Dicing and comparing the records of event codes by operator, job site, and machine type will help identify operators and site supervisors who get the necessary production without sacrificing component life and safety. And the data will indicate those who can learn from the company’s best performers. Construction professionals committed to being the best in their field will figure out how to use telematics data to improve production, cost efficiency and safety.

Meeting with dealers monthly or quarterly to talk about progress using telematics data will inevitably make them better partners supporting the equipment-management end of telematics. One reasonable goal in developing that relationship should be to free up your management resources to focus on improving operations. An equipment-department champion can keep an eye on dealers supporting fleet aspects of your telematics effort. Keep the main thrust of your telematics program focused on achieving the greater profit potential in applying data to improve production.

“Ultimately we see down the road some form of connected work site – something I bet is in all of our future,” says Kiewit’s Sudrla. “Jobsite logistics, optimizing productivity, fleet optimization, autonomous trucks – a lot of that technology exists today.”

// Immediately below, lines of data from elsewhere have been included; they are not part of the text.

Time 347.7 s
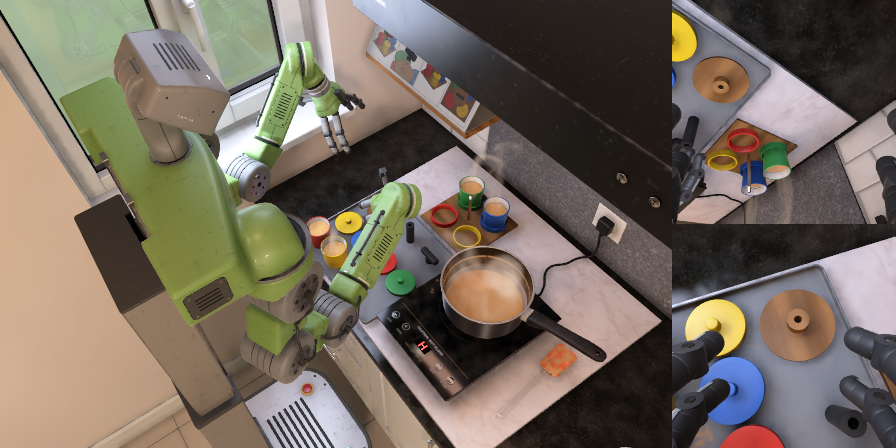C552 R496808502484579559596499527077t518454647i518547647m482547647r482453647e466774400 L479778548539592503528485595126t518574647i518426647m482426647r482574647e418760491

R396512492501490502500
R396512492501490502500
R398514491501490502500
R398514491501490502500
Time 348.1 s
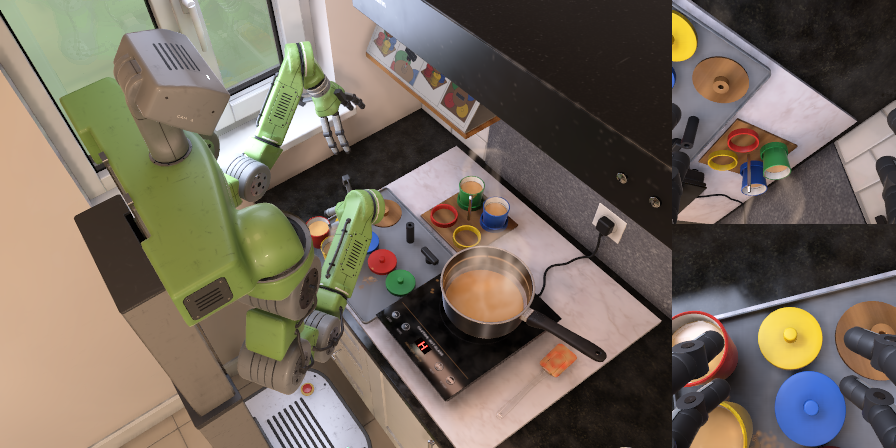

Sudrla says combining automated graded-control systems and load-management systems like on-board scales now available on trucks, loaders, excavators and pavers can make production management accurate in near real time. Transmitted by telematics, measurements of actual work accomplished day by day offer one of the greatest production-improvement opportunities since internal combustion.

Don’t underestimate the fact that the technology necessary to manage job production digitally is already in place. Using it to reshape expectations for project cost efficiency is only a matter of management innovation.